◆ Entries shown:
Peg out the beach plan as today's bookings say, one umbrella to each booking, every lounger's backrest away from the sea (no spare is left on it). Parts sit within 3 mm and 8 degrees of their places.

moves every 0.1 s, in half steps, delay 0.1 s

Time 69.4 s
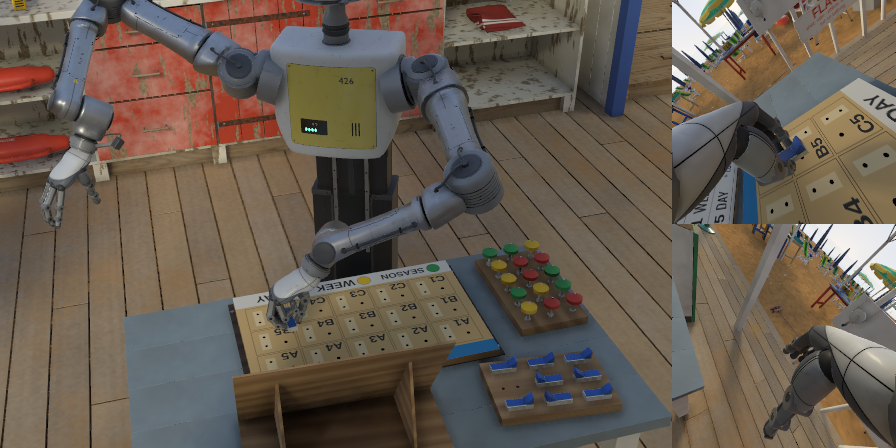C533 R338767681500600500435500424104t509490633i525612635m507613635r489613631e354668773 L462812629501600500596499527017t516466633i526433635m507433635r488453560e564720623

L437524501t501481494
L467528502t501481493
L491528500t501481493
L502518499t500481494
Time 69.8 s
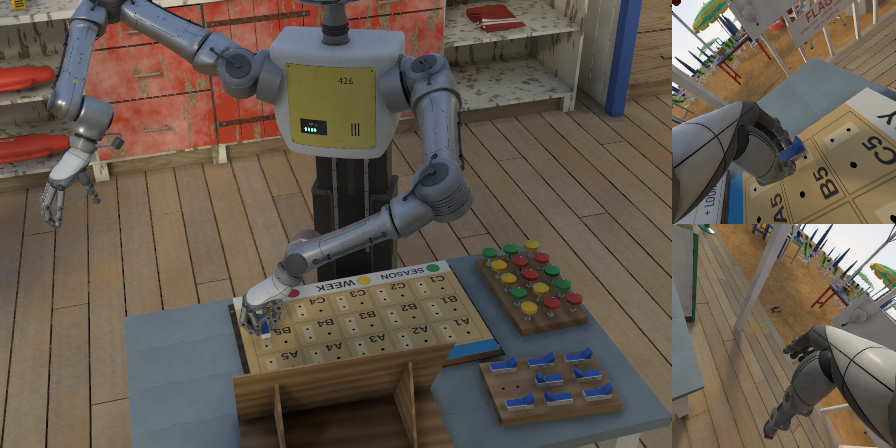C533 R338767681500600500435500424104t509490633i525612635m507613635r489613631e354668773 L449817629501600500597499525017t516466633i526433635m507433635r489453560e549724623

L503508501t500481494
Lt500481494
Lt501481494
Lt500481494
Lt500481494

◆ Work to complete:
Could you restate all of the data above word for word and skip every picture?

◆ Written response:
Peg out the beach plan as today's bookings say, one umbrella to each booking, every lounger's backrest away from the sea (no spare is left on it). Parts sit within 3 mm and 8 degrees of their places.

moves every 0.1 s, in half steps, delay 0.1 s

Time 69.4 s
C533 R338767681500600500435500424104t509490633i525612635m507613635r489613631e354668773 L462812629501600500596499527017t516466633i526433635m507433635r488453560e564720623

L437524501t501481494
L467528502t501481493
L491528500t501481493
L502518499t500481494
Time 69.8 s
C533 R338767681500600500435500424104t509490633i525612635m507613635r489613631e354668773 L449817629501600500597499525017t516466633i526433635m507433635r489453560e549724623

L503508501t500481494
Lt500481494
Lt501481494
Lt500481494
Lt500481494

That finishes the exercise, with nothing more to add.